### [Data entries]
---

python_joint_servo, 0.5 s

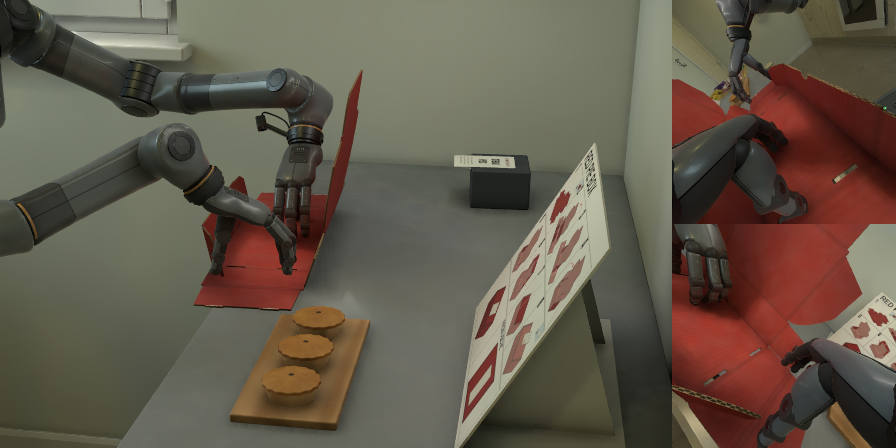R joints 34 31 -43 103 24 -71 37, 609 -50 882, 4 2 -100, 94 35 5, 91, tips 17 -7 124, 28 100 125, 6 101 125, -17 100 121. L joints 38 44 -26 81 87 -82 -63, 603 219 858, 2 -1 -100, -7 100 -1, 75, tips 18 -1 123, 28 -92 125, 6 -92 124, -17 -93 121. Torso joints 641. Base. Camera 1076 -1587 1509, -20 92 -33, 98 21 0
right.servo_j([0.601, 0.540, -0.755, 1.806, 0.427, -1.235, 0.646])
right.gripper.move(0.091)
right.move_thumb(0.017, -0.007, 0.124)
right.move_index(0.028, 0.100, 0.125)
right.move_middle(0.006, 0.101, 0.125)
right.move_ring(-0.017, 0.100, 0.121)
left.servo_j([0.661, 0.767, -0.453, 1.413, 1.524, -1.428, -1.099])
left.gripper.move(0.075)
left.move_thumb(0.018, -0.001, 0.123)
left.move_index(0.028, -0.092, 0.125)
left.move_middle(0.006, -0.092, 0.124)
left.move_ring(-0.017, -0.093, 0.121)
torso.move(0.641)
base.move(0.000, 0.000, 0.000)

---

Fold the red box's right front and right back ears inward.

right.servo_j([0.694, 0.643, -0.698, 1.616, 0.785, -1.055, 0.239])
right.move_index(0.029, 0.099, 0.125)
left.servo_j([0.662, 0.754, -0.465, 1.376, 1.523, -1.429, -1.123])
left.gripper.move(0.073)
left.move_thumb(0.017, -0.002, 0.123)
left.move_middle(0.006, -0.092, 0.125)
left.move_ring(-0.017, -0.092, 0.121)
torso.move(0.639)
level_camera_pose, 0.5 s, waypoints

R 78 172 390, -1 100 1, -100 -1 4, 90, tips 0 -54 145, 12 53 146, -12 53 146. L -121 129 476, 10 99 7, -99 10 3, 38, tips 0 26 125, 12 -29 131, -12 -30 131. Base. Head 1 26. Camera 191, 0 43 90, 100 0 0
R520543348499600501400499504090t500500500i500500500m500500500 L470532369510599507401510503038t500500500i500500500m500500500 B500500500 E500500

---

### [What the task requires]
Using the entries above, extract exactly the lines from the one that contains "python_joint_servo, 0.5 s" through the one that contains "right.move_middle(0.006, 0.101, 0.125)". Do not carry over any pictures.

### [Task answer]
python_joint_servo, 0.5 s

R joints 34 31 -43 103 24 -71 37, 609 -50 882, 4 2 -100, 94 35 5, 91, tips 17 -7 124, 28 100 125, 6 101 125, -17 100 121. L joints 38 44 -26 81 87 -82 -63, 603 219 858, 2 -1 -100, -7 100 -1, 75, tips 18 -1 123, 28 -92 125, 6 -92 124, -17 -93 121. Torso joints 641. Base. Camera 1076 -1587 1509, -20 92 -33, 98 21 0
right.servo_j([0.601, 0.540, -0.755, 1.806, 0.427, -1.235, 0.646])
right.gripper.move(0.091)
right.move_thumb(0.017, -0.007, 0.124)
right.move_index(0.028, 0.100, 0.125)
right.move_middle(0.006, 0.101, 0.125)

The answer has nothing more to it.